To understand this story, you need to understand that grandchildren are like crack cocaine to grandparents. I'm convinced that if our parents could somehow snort our children up their noses to get a bigger fix, they would. And when your parents live out of state, like ours do, access to the Internet isn't just important. No. It is life threatening.
Like Gator in Jungle Fever, grandparents just gotta get their fix of the grandkids every month. And if they don't, if their Internet is broken for any reason, you're going to get an earful via telegraph and facsimile and registered letter until you fix it.
Either way, they're gonna get high. On your kids.
My mom is no exception. So when her computer suddenly stopped working, and she couldn't get updates on her three grandkids, I got frantic calls. Which is odd, because everything had been working fine for a few years now. Once Henry was born in 2009, I set her up with a netbook that had Skype and Firefox set to auto update and she'd been able to video chat with us regularly, no problem at all, since then. So what happened?
My first thought was to hell with it, I'll just buy her a new iPad online via the Apple Store. I'm a big fan of the retina display, and surely the touchy-feely iPad would be more resistant to whatever problem she was having than a netbook, what with its archaic "operating system" and "updates" and "keyboard" and "mouse".

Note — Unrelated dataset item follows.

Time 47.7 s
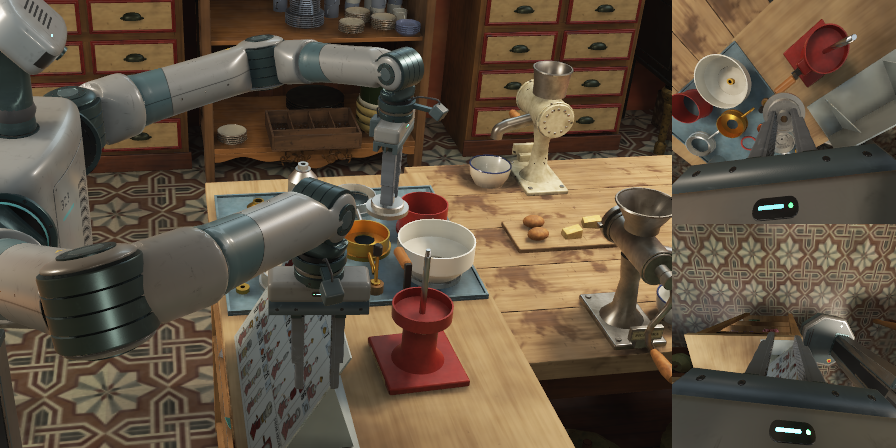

With some urging from my wife (I married well), cooler heads prevailed. What if her problem had nothing to do with the computer, but her Internet connection in some way? Then I'd just be trading one set of problems for another with the iPad. I have no idea how things are set up over there, thousands of miles away. I needed help. Help from a fellow geek who lives nearby and is willing to drive out and assist my poor mom.
My mom doesn't live near where I grew up any more, so I have no friend network there. All I could think of was Geek Squad. I've seen the trucks in our neighborhood, and they've been around a while, so I checked out their website. Maybe they'd work?
When I can buy my mom a new iPad for $399, the idea of paying $299 just to have someone come out and fix her old stuff starts to feel like a really bad idea. But I suppose it's a preview of our disposable computer future, because it's increasingly cheaper to buy a new one than it is to bother fixing the old one. This is the stuff that my friend and iFixit founder Kyle Wiens' nightmares are made of. I'm sorry, Kyle. But it's coming.
I posted my discontent on Twitter, as I am wont to do, and received an interesting recommendation for a site I'd never heard of – Geekatoo.
I was intrigued, first because the site didn't appear to suck which is more than I can say for about half the links I click on, and second because it appealed to my geek instincts. I could post a plea for help for my mom, and a fellow geek, one of my kind who happened to be local, would be willing to head out and assist. I could send out the geek bat-signal! But I was still skeptical. My mom lives in Charlotte, North Carolina which, while not exactly the sticks, isn't necessarily a big tech hub city, either. I figured I had nothing to lose at this point, so I posted the request titled "Mom Needs Tech Support" with the info I had.
Much to my surprise, I got two great bids within 24 hours, geeks with good credentials, and I picked the first one. The estimate was two hours for $45, and he was on-site helping my mom within 2 days from the time I posted.
It turns out that my wife's intuition was correct: the cable internet installer had inexplicably decided to connect my mother's computer to a neighbor's wireless, instead of setting up a WiFi access point for her. So when that neighbor moved away, calamity ensued.
And the results? Well, I think they speak for themselves.
My mom, as usual, exaggerates about her only son. I am far, far from the best son ever. But any website that can make me look like a hero to my mom, and keep my fellow Super User geeks gainfully employed doing superhero work on my behalf gets a huge thumbs up from me.
Needless to say, strongly recommended. If you need reliable local tech support that won't break the bank, and you want to support both your family and your local geek community at the same time, check out Geekatoo.